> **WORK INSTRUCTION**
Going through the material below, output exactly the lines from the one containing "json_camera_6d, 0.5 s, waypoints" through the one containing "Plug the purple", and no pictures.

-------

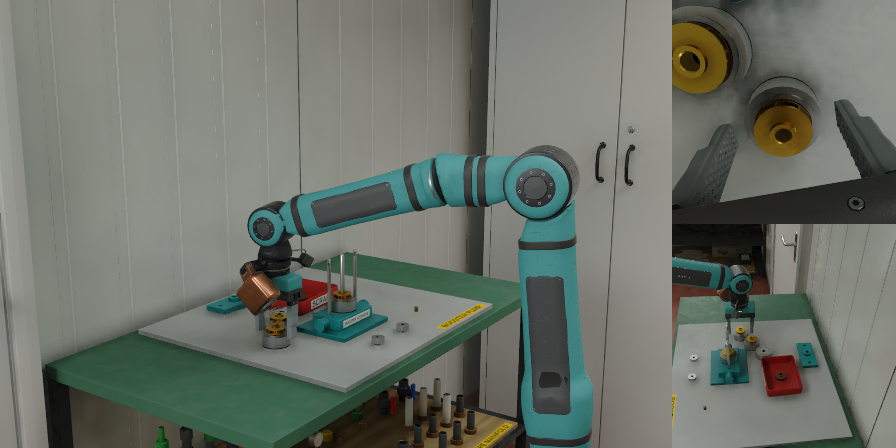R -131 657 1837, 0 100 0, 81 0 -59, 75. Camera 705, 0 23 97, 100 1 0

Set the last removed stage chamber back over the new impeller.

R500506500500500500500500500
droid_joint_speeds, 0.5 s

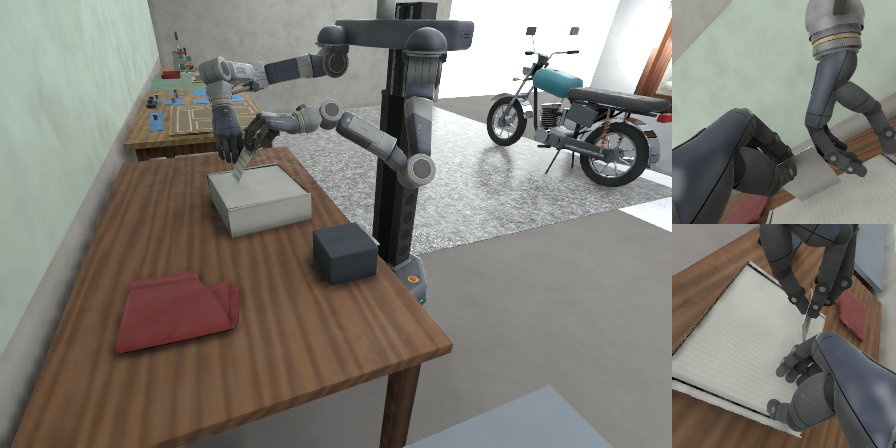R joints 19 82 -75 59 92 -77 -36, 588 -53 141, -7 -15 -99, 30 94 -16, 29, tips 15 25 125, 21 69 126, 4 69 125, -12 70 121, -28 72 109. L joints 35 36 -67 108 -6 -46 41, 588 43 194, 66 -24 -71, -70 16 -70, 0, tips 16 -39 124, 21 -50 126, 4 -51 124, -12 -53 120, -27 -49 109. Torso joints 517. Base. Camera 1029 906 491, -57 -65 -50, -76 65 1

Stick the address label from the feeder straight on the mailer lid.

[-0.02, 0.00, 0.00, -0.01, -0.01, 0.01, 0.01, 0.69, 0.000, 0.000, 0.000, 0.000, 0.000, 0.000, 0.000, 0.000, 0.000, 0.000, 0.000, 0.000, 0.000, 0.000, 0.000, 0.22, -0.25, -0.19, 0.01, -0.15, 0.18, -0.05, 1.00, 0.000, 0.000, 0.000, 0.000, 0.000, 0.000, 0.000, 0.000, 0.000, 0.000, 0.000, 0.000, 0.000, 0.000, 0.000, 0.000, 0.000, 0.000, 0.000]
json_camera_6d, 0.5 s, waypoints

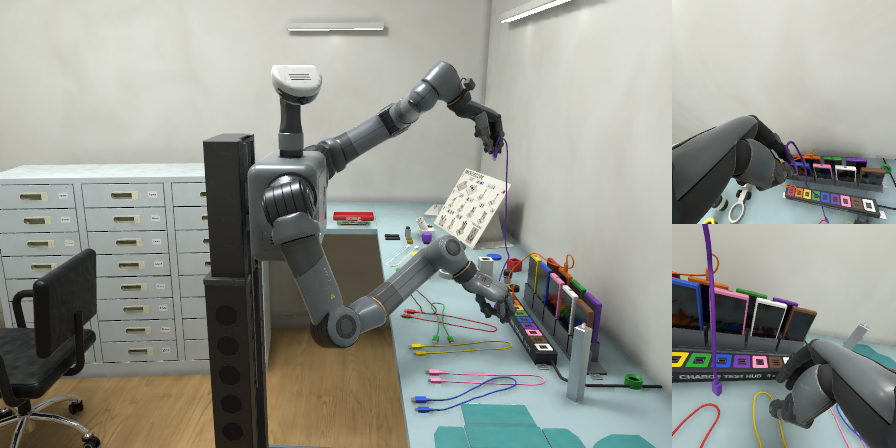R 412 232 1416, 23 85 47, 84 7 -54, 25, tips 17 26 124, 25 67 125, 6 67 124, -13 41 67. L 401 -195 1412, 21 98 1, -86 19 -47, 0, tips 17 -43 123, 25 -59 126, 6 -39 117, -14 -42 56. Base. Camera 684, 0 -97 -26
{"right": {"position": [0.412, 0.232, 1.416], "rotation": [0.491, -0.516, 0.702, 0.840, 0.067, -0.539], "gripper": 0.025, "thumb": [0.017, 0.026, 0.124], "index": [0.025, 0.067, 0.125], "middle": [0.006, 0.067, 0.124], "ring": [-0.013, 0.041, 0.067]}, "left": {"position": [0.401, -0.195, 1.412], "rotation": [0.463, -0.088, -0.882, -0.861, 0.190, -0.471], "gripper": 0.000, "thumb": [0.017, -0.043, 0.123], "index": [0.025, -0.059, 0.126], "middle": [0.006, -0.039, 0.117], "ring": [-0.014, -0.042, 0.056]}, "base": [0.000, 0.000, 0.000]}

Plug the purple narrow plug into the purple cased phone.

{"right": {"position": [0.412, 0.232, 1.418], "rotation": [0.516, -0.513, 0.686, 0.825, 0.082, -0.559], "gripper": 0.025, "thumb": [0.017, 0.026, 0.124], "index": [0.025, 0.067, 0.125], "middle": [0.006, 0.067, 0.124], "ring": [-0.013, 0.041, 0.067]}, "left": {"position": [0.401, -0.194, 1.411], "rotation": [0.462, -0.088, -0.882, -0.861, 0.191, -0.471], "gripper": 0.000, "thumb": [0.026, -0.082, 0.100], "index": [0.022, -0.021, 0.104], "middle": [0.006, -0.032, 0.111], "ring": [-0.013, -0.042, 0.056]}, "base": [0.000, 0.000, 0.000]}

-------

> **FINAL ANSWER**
json_camera_6d, 0.5 s, waypoints

R 412 232 1416, 23 85 47, 84 7 -54, 25, tips 17 26 124, 25 67 125, 6 67 124, -13 41 67. L 401 -195 1412, 21 98 1, -86 19 -47, 0, tips 17 -43 123, 25 -59 126, 6 -39 117, -14 -42 56. Base. Camera 684, 0 -97 -26
{"right": {"position": [0.412, 0.232, 1.416], "rotation": [0.491, -0.516, 0.702, 0.840, 0.067, -0.539], "gripper": 0.025, "thumb": [0.017, 0.026, 0.124], "index": [0.025, 0.067, 0.125], "middle": [0.006, 0.067, 0.124], "ring": [-0.013, 0.041, 0.067]}, "left": {"position": [0.401, -0.195, 1.412], "rotation": [0.463, -0.088, -0.882, -0.861, 0.190, -0.471], "gripper": 0.000, "thumb": [0.017, -0.043, 0.123], "index": [0.025, -0.059, 0.126], "middle": [0.006, -0.039, 0.117], "ring": [-0.014, -0.042, 0.056]}, "base": [0.000, 0.000, 0.000]}

Plug the purple narrow plug into the purple cased phone.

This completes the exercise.